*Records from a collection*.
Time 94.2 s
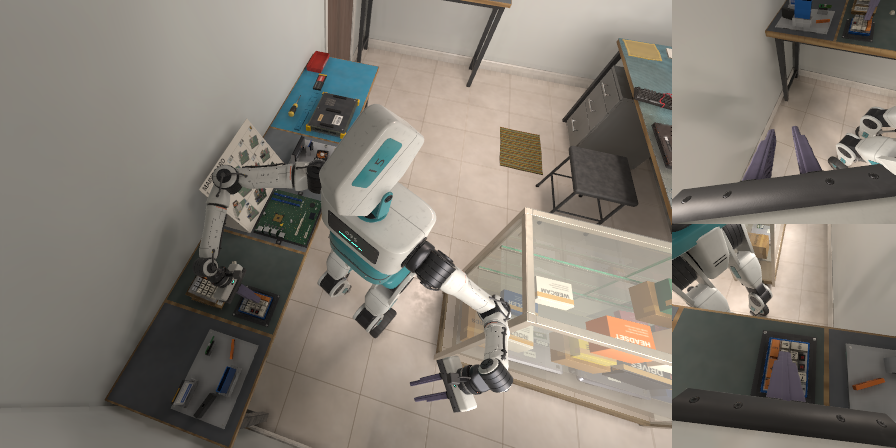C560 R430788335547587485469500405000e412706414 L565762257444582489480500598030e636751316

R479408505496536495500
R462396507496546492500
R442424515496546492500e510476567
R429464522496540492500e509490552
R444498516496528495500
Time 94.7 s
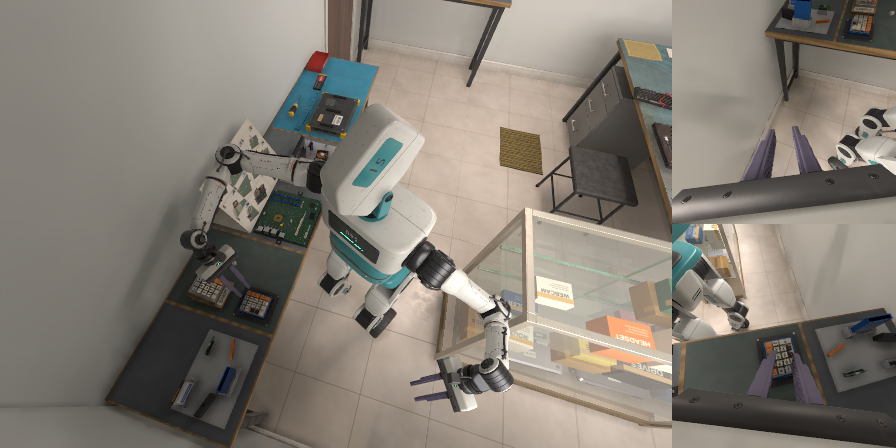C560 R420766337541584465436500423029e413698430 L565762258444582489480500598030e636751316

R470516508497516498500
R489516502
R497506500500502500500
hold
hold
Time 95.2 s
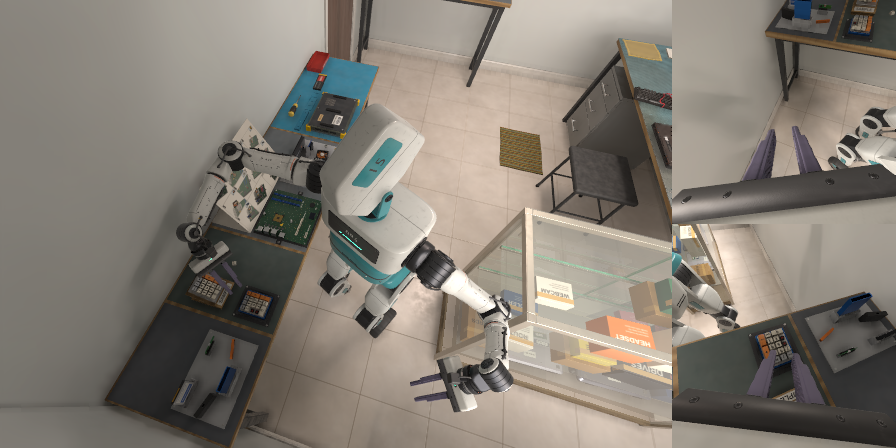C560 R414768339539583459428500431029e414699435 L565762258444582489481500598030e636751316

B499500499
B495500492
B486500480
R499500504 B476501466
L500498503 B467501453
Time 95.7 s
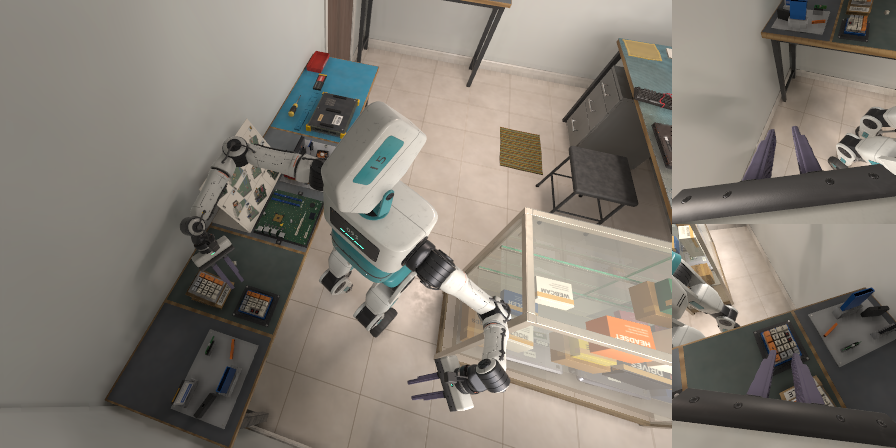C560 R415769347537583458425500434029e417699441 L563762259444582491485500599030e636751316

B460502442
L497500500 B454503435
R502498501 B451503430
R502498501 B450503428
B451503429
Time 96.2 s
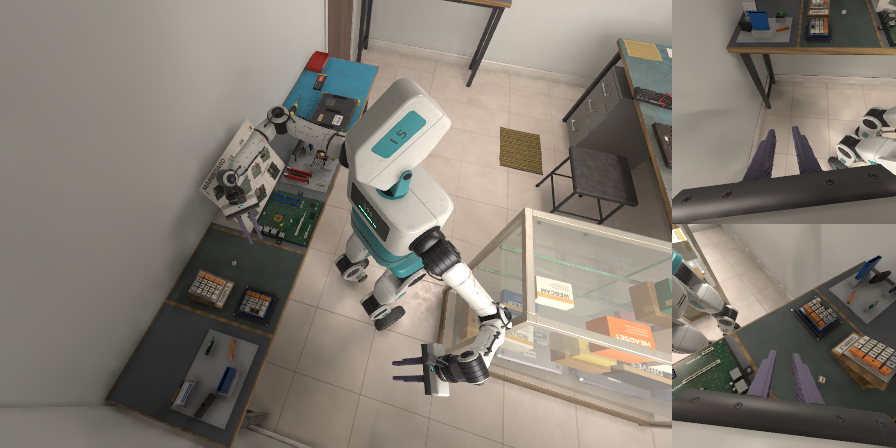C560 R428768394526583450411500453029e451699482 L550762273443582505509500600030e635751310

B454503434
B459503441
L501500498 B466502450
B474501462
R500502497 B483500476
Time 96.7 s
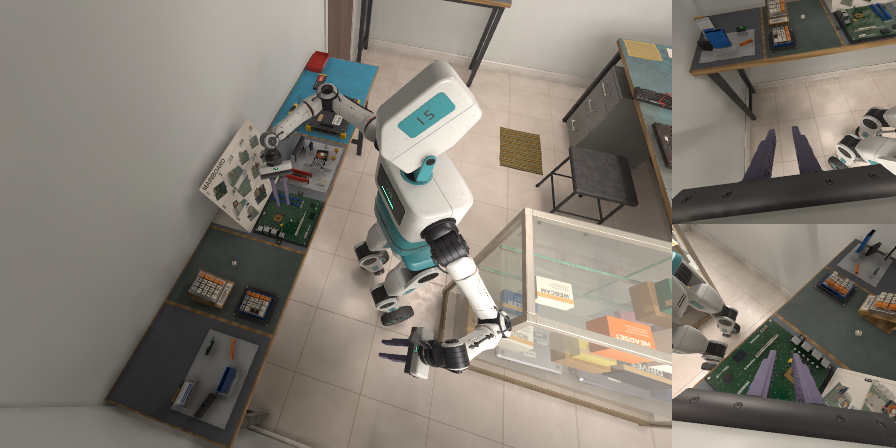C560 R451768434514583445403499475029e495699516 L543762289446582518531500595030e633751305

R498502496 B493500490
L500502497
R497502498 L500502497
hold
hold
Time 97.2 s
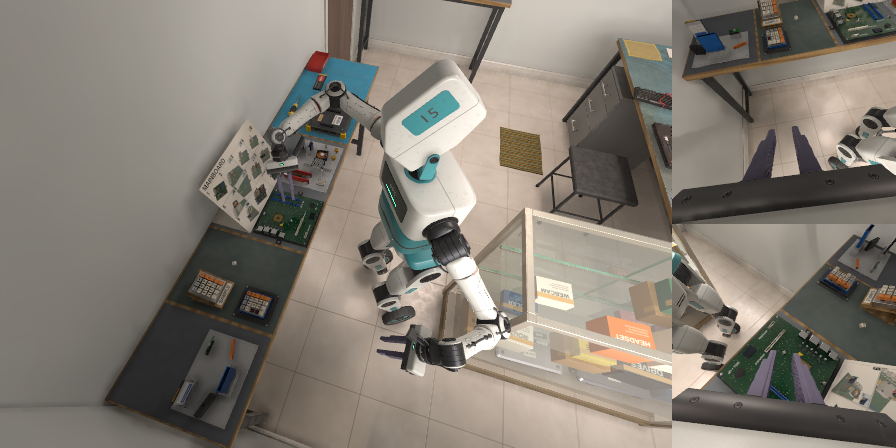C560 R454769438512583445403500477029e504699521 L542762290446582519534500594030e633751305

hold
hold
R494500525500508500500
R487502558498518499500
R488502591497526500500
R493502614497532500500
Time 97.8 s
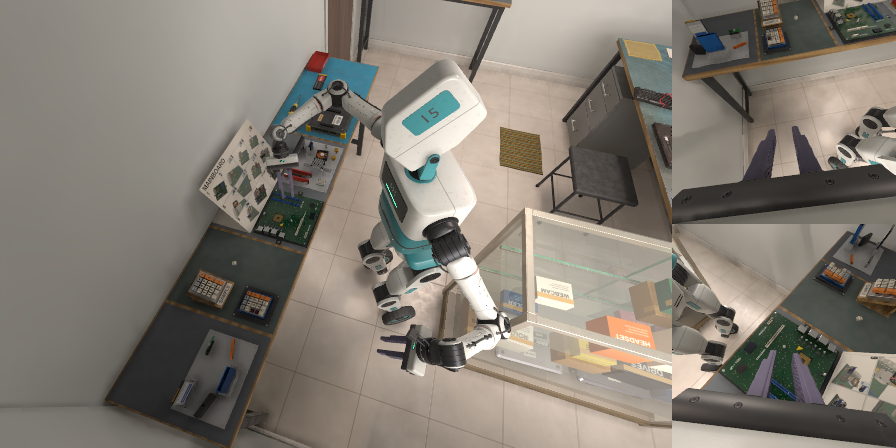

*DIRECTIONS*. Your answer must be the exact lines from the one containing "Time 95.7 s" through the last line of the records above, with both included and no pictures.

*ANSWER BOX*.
Time 95.7 s
C560 R415769347537583458425500434029e417699441 L563762259444582491485500599030e636751316

B460502442
L497500500 B454503435
R502498501 B451503430
R502498501 B450503428
B451503429
Time 96.2 s
C560 R428768394526583450411500453029e451699482 L550762273443582505509500600030e635751310

B454503434
B459503441
L501500498 B466502450
B474501462
R500502497 B483500476
Time 96.7 s
C560 R451768434514583445403499475029e495699516 L543762289446582518531500595030e633751305

R498502496 B493500490
L500502497
R497502498 L500502497
hold
hold
Time 97.2 s
C560 R454769438512583445403500477029e504699521 L542762290446582519534500594030e633751305

hold
hold
R494500525500508500500
R487502558498518499500
R488502591497526500500
R493502614497532500500
Time 97.8 s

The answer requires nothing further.